Мало-помалу они уже не могли пропускать мимо ушей эти вопросы, которые словно бы метили в их сокровенные желания более точно, чем глаз превосходного стрелка в рисунки. Бесстыдные вопросы Рамзина будили бесстыдные ответы. Рамзин стрелял и каждый раз попадал в назначенную цель.

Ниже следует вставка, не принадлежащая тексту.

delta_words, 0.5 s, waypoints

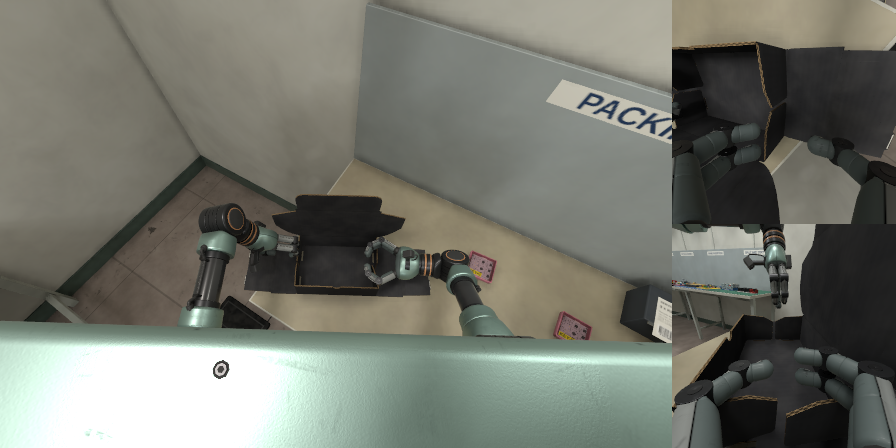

Постепенно двор заполнился любопытными крестьянами, привлеченными веселой пальбой и громким хохотом. Замешательство овладело и зрителями. Все крестьяне покинули свои готовые к отъезду повозки. Стояли, распахнув рты, глаза и уши. Теснились, вставали на цыпочки, чтобы лучше видеть. Как вдруг Рамзин, расстрелявший уже три обоймы, крикнул:
— Дайте-ка мне винтовку!
Принесли винтовку. Едва утих гром вы стрела, как грянул вопль, исторгшийся разом из всех глоток. Большой пласт крашеной синей штукатурки с последними непристойными рисунками Рамзина отстал от стены, рухнул наземь, развалился, рассыпался обломками и пылью. И широко открытым глазам зрителей явилось подлинное чудо: на потрескавшемся фоне стены в темно-золотом блеске закатного солнца на месте неприличных рамзинских рисунков предстал благословенный, сладостный лик Богоматери. Сперва увидели этот лик, затем все прочее. Черными как ночь были ее пышные волосы, украшенные полукруглым серебряным венцом. Лучистые черные глаза, казалось, смотрели на мужчин с невыразимой болью, с сестринским радостным утешением и детским удивлением. В вырезе рубиново-алого платья светилась кожа цвета пожелтевшей слоновой кости, угадывалась красивая благодатная грудь, коей назначено вскармливать маленького Спасителя. Позлащенный отсветом закатного солнца, которое в этот день словно хотело задержаться на небе дольше обычного, явленный взорам образ Богоматери, несомненно, был всеми воспринят как подлинное чудо. Кто-то в толпе вдруг затянул страстным, низким и ясным голосом «Богородице Дево, радуйся», песнопение, известное и любимое в набожном здешнем краю многие сотни лет, рожденное сердцем самого народа. В тот же миг сраженные молнией богобоязненности все пали на колени, крестьяне, могучие солдаты, дезертиры и соратники Тарабаса. Огромное упоение завладело всеми. Им чудилось, будто они воспарили, тогда как на самом деле они пали на колени. Словно некая небесная сила схватила их за плечи и прижала к земле, а одновременно вознесла ввысь. Чем ниже сгибались их спины, тем легче взлетали души. Растерянными голосами они подхватили песнь. Все гимны в честь Марии пелись сами собою, меж тем как отблеск солнца на стене угасал. Вскоре виднелась лишь узкая полоска, точно золотой обруч на челе Богоматери. Полоска становилась все тоньше. И вот в тени уже светился лишь кроткий лик и желтовато-белый кусочек груди. Алое одеяние слилось с сумраком. Утонуло в опустившейся ночи.